Through a city torn apart by a violence they cannot comprehend, three disparate people—a documentary film-maker, a yeshiva student, and a psychotic fireman—must try to survive, and try to find meaning: even if it means being lost themselves. As Tel Aviv is consumed, a strange mountain rises at the heart of the city, and shows the outline of what may be another, alien world beyond. Can there be redemption there? Can the fevered rumours of a coming messiah be true?
As the city loses contact with the outside world and closes in on itself, as the few surviving children play and scavenge in the ruins, can innocence survive, and is it possible for hope to spring amid such chaos?
A potent mixture of biblical allusions, Lovecraftian echoes, and contemporary culture, The Tel Aviv Dossier is part supernatural thriller, part meditation on the nature of belief—an original and involving novel painted on a vast canvas in which, beneath the despair, humour is never absent.
Experience the last days of Tel Aviv…
About the Authors:
Lavie Tidhar is an Israeli-born writer until recently resident in the United Kingdom. In 2007, it was reported that he moved to Vanuatu. He also lived for a long period in South Africa.

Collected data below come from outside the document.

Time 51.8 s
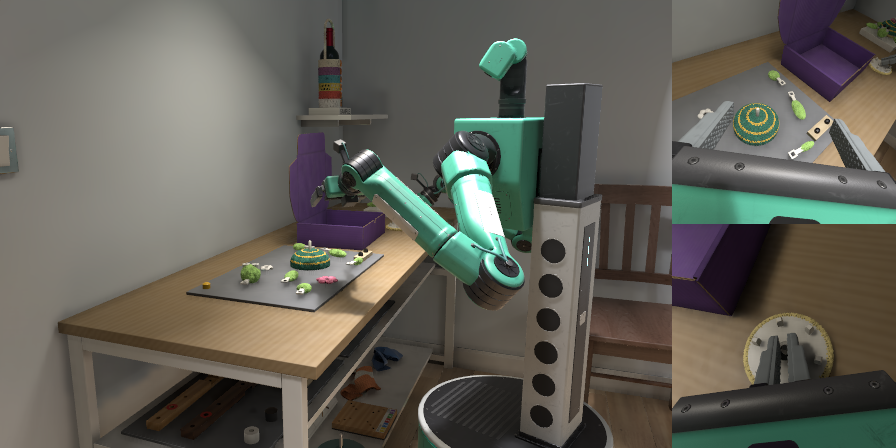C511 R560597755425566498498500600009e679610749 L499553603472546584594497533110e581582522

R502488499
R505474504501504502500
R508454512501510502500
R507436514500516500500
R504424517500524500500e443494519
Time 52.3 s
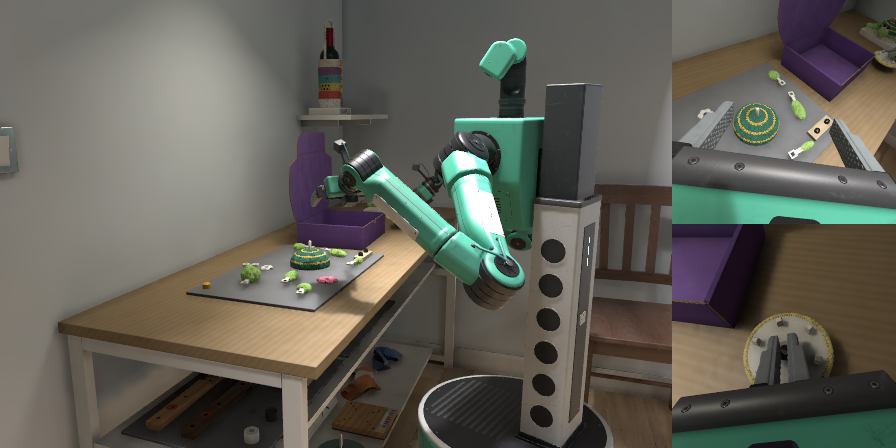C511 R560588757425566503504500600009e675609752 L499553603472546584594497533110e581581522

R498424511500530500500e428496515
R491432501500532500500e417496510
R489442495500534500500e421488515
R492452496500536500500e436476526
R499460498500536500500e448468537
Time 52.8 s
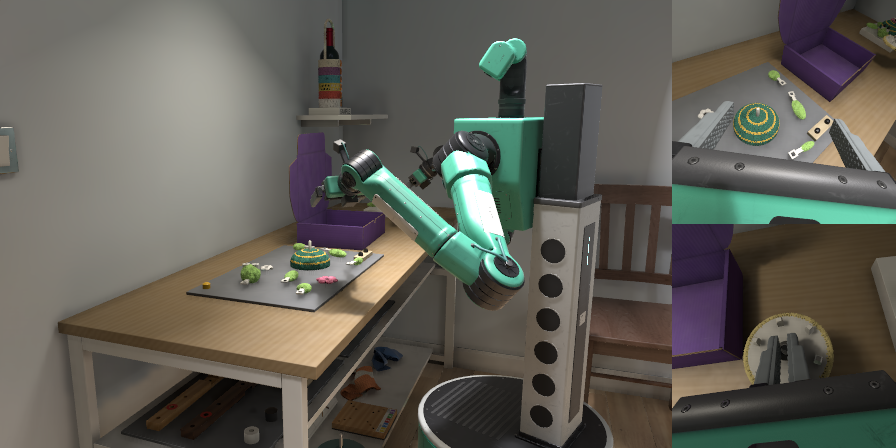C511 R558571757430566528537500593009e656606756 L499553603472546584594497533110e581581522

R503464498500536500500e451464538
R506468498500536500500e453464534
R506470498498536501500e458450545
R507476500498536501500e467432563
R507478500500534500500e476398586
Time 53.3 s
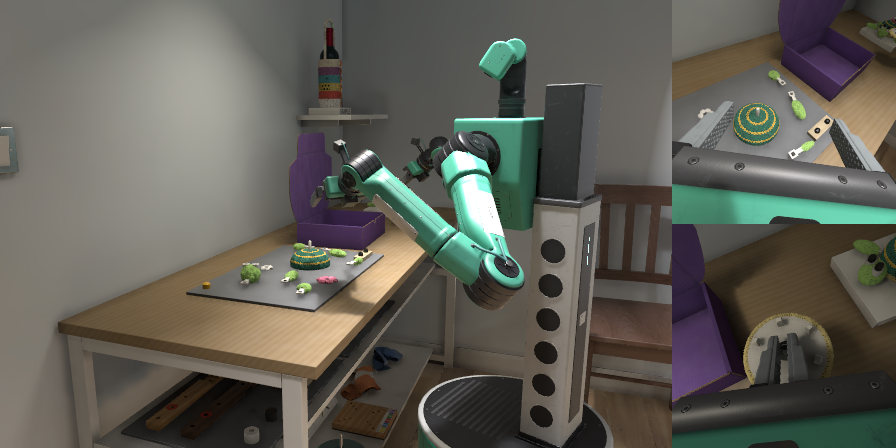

He was the winner, in 2003, of the first Clarke-Bradbury International Science Fiction Competition sponsored by the European Space Agency and, in 2005, was a Writers of the Future finalist. He was nominated for an Israeli Geffen Award in 2006. His novelette The Dope Fiend was the last ever story published on Sci Fiction.

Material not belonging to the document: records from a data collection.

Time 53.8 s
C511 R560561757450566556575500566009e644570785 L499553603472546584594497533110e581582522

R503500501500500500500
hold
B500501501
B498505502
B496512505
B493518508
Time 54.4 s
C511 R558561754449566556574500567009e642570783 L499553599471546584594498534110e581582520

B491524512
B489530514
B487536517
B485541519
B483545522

Nir Yaniv is an Israeli musician, author, and editor. In 2000, he founded the webzine of the Israeli Society for Science Fiction and Fantasy, and was its chief editor for seven years. In 2007, he became chief editor of Chalomot Be’aspamia, Israel’s only professional printed SF&F magazine. His short stories were collected (along with three poems/songs) in the 2006 collection Ktov Ke’shed Mi’shachat (One Hell of a Writer). His personal columns, articles, and book reviews were published in various Israeli magazines.